3D and caching on the PCThe above analogy, silly though it seems, sums up one of the primary differences between the design of the PS2 and that of a PC. 3D games are just the sort of dynamic media apps that the PC wasn't designed to cope with--they're the elephants in the analogy. PC game programmers operate in a world of small pipes and large buckets, and they design games to fit that paradigm. Let's take a look at the architecture of the PC, particularly the caches and connections between them, from a 3D programmer's perspective.
 
Note that I didn't include the caches on the accelerator's core itself; I only included the VRAM. I did this for a number of reasons. First and foremost, it doesn't really impact our discussion much--you'll see why once we get to the PS2. Second, detailed information on the innards of most 3D chips is kind of hard to come by. Finally, this article is trying to give a more general overview, without getting into to much detail. So just assume that there's cache hanging around inside the accelerator that I'm ignoring.
Let's now go step-by-step through the process of producing a couple of frames of 3D on the above, non-hardware T&L PC system. We'll assume that the application code and the data all fit in main memory. 
Geometry StageThe first stage of the process is called the geometry stage. This is where a description of the object and its position in the 3D world are created. This description, called a display list, is a sequence of commands, parameters, and other data that can be further processed by the next stage. In order to create the display list, the CPU has to first get the 3D engine code and the data out of main memory and load it into the L1 and L2 caches to be worked on. So the L1 and L2 caches act as sort of a workspace where the CPU can keep code and data in order to do tessellation, setup, transformation, and lighting. These display lists eventually get written back out to main memory before going on to the next stage. In the geometry stage, the FSB and the main memory bus see the most traffic, because all that data is being shuffled back and forth between the CPU caches and RAM.

 
Rendering StageWhile the geometry stage is producing one frame, the rendering stage is producing the bitmap of the next frame. This bitmap is a 2D, pixel-by-pixel representation of the 3D scene, which will eventually be drawn on the screen as a frame. The actual rendering of the 2D bitmap from the 3D scene is handled by the video card, so this means that the display lists produced by the CPU have to make their way out of main memory, across the AGP bus, and into the video card's video memory. Here, the vid card builds the bitmaps in the frame buffers by executing the display lists. The display lists tell the vid card to draw triangles and lines, do coloring and shading, apply texture maps, etc. The application of texture maps means moving the textures out of main memory and into the video memory, which even further stresses the AGP and main memory buses.
 
Display StageFinally, in the display stage, the next frame is being painted onto the screen. This painting involves fetching data from the frame buffer and converting that digital pixel data into a stream of analog signals that the monitor can understand. This stage makes heavy use of the video memory and the video memory bus.

 
You should be able to tell from the above, very general description just how closely the 3D rendering process is fitted to the PC's architecture. To further nuance the description, let's look at the overall division of labor for the rendering process on a standard PC. First up, here's a table that gives you a very general idea of how much cache is available to the rendering pipeline.
                    Pentium III, 32MB TNT2 Ultra                 
         L1 cache (instruction, data)         16K 4-way, 16K 4-way       
         L2 cache         256K unified       
         Video Memory         32MB       
         Total         33,056K       
       
 
Now let's see how that cache is divided up geographically and functionally.
 
As we'll soon see, the above division of labor doesn't quite work for the PS2. In fact, that's a major understatement, so let me rephrase: it doesn't work at all. The PS2 requires you to rethink how you divide up the labor between the stages of the rendering pipeline, and how you move code and data around between those stages.

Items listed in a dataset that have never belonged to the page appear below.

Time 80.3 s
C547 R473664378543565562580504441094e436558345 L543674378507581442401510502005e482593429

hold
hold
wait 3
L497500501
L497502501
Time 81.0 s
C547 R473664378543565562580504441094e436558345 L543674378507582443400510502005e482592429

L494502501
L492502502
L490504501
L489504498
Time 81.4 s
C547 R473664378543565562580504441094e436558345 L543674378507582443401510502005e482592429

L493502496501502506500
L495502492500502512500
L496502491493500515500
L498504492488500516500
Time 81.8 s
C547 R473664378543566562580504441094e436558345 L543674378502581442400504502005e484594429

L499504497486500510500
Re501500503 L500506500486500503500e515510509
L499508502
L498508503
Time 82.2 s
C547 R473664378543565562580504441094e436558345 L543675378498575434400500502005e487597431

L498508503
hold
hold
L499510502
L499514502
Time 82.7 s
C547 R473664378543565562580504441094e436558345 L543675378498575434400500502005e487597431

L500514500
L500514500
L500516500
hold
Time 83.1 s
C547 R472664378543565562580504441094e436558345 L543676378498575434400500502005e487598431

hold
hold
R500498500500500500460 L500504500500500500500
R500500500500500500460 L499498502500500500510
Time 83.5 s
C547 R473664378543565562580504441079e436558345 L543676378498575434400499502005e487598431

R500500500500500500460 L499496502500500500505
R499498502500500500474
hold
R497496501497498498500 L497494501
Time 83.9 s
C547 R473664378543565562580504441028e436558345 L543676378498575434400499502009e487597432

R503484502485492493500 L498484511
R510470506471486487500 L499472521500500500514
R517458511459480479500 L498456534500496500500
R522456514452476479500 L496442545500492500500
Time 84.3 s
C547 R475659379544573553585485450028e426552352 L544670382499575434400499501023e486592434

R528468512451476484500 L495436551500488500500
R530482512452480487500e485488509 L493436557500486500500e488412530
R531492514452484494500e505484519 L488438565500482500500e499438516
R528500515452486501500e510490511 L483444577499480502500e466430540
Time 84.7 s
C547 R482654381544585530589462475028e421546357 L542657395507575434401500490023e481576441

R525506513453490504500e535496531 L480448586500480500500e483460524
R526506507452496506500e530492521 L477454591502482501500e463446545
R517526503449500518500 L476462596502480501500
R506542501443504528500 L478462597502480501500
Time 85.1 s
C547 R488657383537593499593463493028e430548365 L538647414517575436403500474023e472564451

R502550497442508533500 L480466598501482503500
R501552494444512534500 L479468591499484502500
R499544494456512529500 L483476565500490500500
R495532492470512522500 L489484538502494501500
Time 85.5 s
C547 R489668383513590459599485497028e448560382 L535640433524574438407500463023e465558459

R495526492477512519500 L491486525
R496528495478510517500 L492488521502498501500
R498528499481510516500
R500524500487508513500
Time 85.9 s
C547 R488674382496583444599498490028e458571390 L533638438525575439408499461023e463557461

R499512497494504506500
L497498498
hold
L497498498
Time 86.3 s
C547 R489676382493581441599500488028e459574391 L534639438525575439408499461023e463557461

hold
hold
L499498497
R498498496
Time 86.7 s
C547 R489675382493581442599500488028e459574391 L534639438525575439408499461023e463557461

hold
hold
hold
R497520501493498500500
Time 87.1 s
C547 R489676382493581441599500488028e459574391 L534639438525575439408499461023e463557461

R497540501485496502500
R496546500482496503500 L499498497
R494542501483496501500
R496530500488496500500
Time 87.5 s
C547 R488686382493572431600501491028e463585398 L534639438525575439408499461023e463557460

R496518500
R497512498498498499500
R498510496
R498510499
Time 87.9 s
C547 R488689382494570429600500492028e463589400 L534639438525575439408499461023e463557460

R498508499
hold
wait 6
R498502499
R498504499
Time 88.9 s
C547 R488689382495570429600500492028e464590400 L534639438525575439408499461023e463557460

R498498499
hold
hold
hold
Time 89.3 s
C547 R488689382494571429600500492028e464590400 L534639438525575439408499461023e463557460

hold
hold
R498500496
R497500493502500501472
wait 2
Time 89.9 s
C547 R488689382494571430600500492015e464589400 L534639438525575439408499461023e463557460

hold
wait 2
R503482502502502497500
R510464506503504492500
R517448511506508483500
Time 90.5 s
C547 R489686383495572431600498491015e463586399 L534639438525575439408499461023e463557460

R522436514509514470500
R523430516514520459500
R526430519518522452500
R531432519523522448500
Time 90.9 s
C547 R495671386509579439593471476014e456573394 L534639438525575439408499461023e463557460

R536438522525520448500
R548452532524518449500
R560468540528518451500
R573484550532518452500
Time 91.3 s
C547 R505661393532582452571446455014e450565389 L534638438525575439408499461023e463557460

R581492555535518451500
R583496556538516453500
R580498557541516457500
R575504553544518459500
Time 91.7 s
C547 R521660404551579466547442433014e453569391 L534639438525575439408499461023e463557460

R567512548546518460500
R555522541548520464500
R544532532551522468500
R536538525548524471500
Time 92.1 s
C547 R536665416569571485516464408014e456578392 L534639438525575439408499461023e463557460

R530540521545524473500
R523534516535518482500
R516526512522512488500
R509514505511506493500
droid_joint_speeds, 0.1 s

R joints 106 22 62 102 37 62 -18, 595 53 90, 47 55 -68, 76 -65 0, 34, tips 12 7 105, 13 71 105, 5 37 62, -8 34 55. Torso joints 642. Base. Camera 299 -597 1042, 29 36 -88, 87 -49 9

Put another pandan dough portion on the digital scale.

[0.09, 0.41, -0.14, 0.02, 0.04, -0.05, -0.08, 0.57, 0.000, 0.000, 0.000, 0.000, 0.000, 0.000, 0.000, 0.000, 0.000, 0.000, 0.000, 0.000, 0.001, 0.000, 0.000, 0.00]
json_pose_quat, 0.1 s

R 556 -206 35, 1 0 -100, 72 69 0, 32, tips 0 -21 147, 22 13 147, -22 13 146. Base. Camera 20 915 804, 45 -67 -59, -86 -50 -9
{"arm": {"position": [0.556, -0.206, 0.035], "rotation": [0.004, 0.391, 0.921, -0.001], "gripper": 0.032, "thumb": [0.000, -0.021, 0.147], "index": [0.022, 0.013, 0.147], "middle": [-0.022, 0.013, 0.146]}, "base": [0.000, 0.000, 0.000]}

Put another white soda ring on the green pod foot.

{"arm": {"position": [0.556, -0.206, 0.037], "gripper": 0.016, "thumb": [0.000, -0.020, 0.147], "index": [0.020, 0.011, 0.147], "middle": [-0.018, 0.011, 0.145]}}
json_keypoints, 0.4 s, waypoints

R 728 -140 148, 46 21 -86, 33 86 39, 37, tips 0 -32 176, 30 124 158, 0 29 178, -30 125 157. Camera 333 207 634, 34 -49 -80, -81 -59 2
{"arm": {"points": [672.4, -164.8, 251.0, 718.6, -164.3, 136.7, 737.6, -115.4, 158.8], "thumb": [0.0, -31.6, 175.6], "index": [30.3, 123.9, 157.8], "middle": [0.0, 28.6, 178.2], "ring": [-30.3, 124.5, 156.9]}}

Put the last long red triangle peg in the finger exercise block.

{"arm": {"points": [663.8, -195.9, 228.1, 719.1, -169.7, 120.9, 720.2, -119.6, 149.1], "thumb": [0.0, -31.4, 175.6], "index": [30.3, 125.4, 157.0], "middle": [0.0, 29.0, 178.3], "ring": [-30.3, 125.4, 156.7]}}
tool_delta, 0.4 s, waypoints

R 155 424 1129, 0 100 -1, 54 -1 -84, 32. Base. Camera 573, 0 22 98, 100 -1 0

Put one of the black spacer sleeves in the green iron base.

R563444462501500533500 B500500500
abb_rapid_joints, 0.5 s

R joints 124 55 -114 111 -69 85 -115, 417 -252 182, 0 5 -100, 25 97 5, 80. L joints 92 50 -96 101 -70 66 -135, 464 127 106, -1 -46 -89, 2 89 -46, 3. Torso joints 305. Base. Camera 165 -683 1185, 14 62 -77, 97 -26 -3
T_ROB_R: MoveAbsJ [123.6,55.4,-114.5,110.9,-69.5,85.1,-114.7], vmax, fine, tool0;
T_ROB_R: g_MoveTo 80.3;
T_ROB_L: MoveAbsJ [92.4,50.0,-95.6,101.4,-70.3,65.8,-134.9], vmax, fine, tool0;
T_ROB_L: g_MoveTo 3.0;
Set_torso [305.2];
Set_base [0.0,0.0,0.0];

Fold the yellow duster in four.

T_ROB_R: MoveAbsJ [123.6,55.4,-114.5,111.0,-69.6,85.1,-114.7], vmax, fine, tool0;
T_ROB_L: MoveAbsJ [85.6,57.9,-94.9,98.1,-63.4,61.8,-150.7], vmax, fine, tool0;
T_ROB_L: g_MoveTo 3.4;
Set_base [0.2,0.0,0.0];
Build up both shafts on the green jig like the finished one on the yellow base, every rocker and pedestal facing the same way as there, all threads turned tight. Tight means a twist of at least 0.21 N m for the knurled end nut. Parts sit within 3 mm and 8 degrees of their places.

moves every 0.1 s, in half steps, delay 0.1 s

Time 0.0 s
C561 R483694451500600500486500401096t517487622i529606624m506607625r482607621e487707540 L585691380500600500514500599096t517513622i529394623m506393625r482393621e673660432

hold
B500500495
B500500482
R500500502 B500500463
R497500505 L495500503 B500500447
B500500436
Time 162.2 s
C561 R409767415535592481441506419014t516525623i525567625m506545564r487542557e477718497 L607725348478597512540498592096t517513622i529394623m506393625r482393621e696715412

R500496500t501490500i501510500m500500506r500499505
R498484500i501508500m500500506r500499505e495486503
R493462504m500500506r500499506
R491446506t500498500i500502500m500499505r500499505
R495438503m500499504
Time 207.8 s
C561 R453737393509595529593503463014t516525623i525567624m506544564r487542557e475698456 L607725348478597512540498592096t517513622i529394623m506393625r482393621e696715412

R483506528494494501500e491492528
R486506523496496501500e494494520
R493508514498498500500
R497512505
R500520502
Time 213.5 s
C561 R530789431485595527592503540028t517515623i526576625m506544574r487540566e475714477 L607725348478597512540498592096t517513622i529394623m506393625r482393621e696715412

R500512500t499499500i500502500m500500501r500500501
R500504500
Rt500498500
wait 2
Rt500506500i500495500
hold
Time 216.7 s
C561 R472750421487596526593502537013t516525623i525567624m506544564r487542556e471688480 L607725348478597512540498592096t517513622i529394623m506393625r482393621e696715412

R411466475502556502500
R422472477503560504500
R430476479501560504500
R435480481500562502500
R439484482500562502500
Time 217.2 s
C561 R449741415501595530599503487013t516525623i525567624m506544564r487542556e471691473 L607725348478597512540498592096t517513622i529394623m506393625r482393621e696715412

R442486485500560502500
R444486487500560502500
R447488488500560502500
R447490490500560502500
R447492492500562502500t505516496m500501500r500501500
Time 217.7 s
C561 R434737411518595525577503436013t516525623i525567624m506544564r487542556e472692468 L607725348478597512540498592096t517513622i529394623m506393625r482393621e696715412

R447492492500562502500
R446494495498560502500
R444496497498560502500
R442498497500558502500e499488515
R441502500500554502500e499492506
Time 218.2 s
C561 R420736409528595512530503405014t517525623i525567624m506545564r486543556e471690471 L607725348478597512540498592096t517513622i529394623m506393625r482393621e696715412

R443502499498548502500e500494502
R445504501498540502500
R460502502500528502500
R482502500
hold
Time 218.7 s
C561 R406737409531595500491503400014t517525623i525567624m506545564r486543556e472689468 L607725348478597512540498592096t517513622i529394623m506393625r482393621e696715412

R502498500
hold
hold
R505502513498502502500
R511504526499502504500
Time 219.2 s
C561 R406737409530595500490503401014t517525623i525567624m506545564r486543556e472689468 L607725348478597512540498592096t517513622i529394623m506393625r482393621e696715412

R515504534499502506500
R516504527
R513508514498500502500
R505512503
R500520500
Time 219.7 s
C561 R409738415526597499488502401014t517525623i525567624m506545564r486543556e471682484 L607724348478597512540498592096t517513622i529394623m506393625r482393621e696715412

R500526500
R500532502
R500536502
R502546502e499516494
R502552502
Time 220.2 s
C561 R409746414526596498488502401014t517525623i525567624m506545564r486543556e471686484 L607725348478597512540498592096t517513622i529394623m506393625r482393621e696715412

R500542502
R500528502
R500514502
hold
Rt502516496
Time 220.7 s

Caching on the PS2First, let's take a look at the PS2's bus and cache layout.
 
What I've tried to represent in the above figure is that the caches are much smaller than those on the PC, but the buses connecting them are much wider. Again, I'm sure that if I had access to the details of the Graphics Synth's architecture, I'd almost certainly find that it has cache inside of it, too, in various places.
In place of the PC's north bridge, the PS2 has a 10-channel Direct Memory Access Controller (DMAC) that coordinates data transfers between the units and caches on the Emotion Engine's 128-bit and 64-bit internal data paths. The PS2 also uses two, 128MB RDRAM banks for its main memory, each of which is connected to the EE's on-die DMAC by a high-speed 16-bit bus. RDRAM has the virtue of being an extremely high-bandwidth memory solution, so it can keep that 10-channel DMAC (which can manage 10 simultaneous bus transfers) busy and those internal caches fed.
Speaking of the PS2's internal caches, let's look at their sizes, and how they stack up to a PIII's caches, especially with respect to the first few stages of the rendering pipeline.
                    Playstation2                 
         L1 cache
          (instruction,data)         16K 2-way instruction, 8K 2-way data       
         SPRAM         16K       
         VU0 cache
          (instruction + data)         16K + 16K = 32K       
         VU1 cache
          (instruction + data)         16K + 16K = 32K       
         Video memory         4MB       
         Total         4,200K       
       
 
As you can tell from the above chart, the PIII system outlined earlier has almost 8 times the amount of cache in its rendering pipeline than the PS2 does. Even if we take the video memory and the cache on the accelerator card completely out of the equation, the PC still has about 3 times the cache of the PS2. Furthermore, what little cache the PS2 has is divided up among a larger number of small caches. Remember the zoo analogy: large buckets and small pipes vs. small pans and large pipes.
The PS2's approach is causing developers to rethink how they move data inside the machine. In a comment in the /. thread about my PS2 article, one ex-PS2 developer noted that the VU caches are too small to store a whole model or 32-bit texture, so programmers were pulling their hair out trying to figure out how to deal with the size limitation. He pointed out that one group that had had PS2 development units for a while took the strategy of constantly downloading textures and models into the VU and processors, instead of downloading them once, caching them, and working on them inside the cache. This approach was running the 10-channel DMAC at 90% capacity! This kind of aggressive use of bandwidth resources is exactly the kind of thing PS2 developers will have to do. Between the RAMBUS memory banks, the 10-channel DMAC and the 128-bit internal data bus, the PS2 has bandwidth to burn--what it doesn't have is internal cache. Currently, developers are thinking in terms of 3D cards with large on-board memory that can cache large models and textures, and modestly sized L1 and L2 caches for storing code and data.
The PS2 is the exact opposite, though. There's memory-to-processor bandwidth out the wazoo. The RIMMS are the cache, and the available bandwidth is such that you can get away with storing everything there and downloading it on the fly. So with the PS2, code and data have to be constantly streamed over the wide internal buses in order arrive at the functional units right when they're needed. Of course, then the trick is scheduling the memory transfers so that you always have what you need on hand and latency doesn't kill you. I'm not so sure how developers will tackle this, but it'll be interesting to see what techniques they'll use. I'm sure the PS2 has some sophisticated prefetching hardware that's not discussed in any of the documentation I have.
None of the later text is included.